麦对巴特的神学也有所思考。但是他不同意巴特的哲学和神学的对立方案,认为二者是互相支持的。因此,麦最后更倾向于托马斯主义的路径,即恩典成全理性,承认the natural desire for God. 麦反对唯独信仰,强调事工与圣传。


◆Chapter03

>>How do “communities” relate to each other? 

>>What happens when the duties community life calls for come into conflict with one another?

>>Separation of the state from civil society, separation of man and the citizen, separation of church and state . . . In placing each man on the level of humanity, in making each believer and each citizen an “individual,” the Enlightenment offers a response to the theologico-political problem

>>Concerned to join together the right and the good, MacIntyre criticizes the liberal separation thereof.

>>Hobbes is his adversary par excellence. 

>>Marxist Christianity, with which MacIntyre was for a long time aligned, thus seems to presuppose the natural harmony of (Marxist) philosophy and (Christian) theology.
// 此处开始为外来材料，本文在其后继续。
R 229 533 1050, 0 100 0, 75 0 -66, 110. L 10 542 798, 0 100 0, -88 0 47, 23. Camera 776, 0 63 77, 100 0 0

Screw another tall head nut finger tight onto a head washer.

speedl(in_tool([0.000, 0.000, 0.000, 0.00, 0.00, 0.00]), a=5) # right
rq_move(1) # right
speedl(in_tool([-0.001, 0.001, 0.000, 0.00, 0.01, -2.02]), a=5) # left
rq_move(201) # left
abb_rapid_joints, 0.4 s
>>Is not reading the newspaper a kind of morning prayer, and history a kind of theodicy? 

>>one as polis and the other as ecclesia

>>MacIntyre looks to show that individual judgment relates to collective reasoning, taken up in an authoritative tradition.
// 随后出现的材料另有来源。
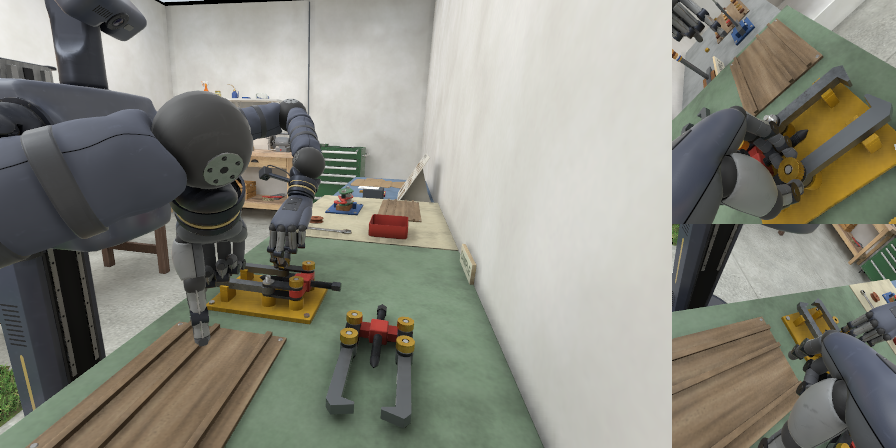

>>Historically, the wars of religion called for a fourfold reaction: liberal individualism, the theory of state sovereignty, the cultural homogenization of the nation-state, and the abandonment of the Aristotelian theory of the mixed regime. 

>>MacIntyre designates liberal individualism as the root of secularization.

>>MacIntyre starts from the common danger that individualism poses to the believer and to the citizen: the enclosure in a self reduced to almost nothing and the loss of the sense of the sacred, the meaning of good and evil.

>>He counters the flight from evil with the search for the good.

>>McCabe had long been one of the dominant figures in Slant, a journal of the Catholic left. Both Marxist and Thomist, he effects MacIntyre's transition from Marxist to Thomist.

>> We should understand the allusion to St. Benedict as referring to the Puritans, who founded the United States. 

>>MacIntyre remains indifferent to the neo-Aristotelianism of German origin, which, in particular with Hannah Arendt, Eric Voegelin, and Leo Strauss, looks to the Stagirite’s political thought. MacIntyre draws his inspiration from the neo-Aristotelianism of analytical philosophers such as Elizabeth Anscombe, who are mainly interested in the philosophy of action.

>>on the one hand, Barth’s zeal (which opposes reason to faith), and on the other, the neo-Hegelian rationalism of Marxist Christianity (which confuses reason and faith). 

>>Philosophy and theology support each other, granting their place to natural desire at the same time as to the glory of an essentially mysterious God.

>> MacIntyre thus emphasizes the existence of naturally good desires. 

>>By giving a central place to action, to agency, MacIntyre rejects sola fide, the rejection of works. We must take care neither to sacrifice freedom for the glory of God nor the glory of God for freedom—neither to sacrifice nature for grace nor grace for nature.

>>for Thomas Aquinas seemed to offer the means of escaping the dilemma with which he had long lived. 

>>For a Catholic, tradition is the fruit of grace working within human life, acting through human practices. 


麦关于宗教问题的重要文章:MacIntyre, A. (1986). Which god ought we to obey and why?. Faith and Philosophy, 3(4), 359-371.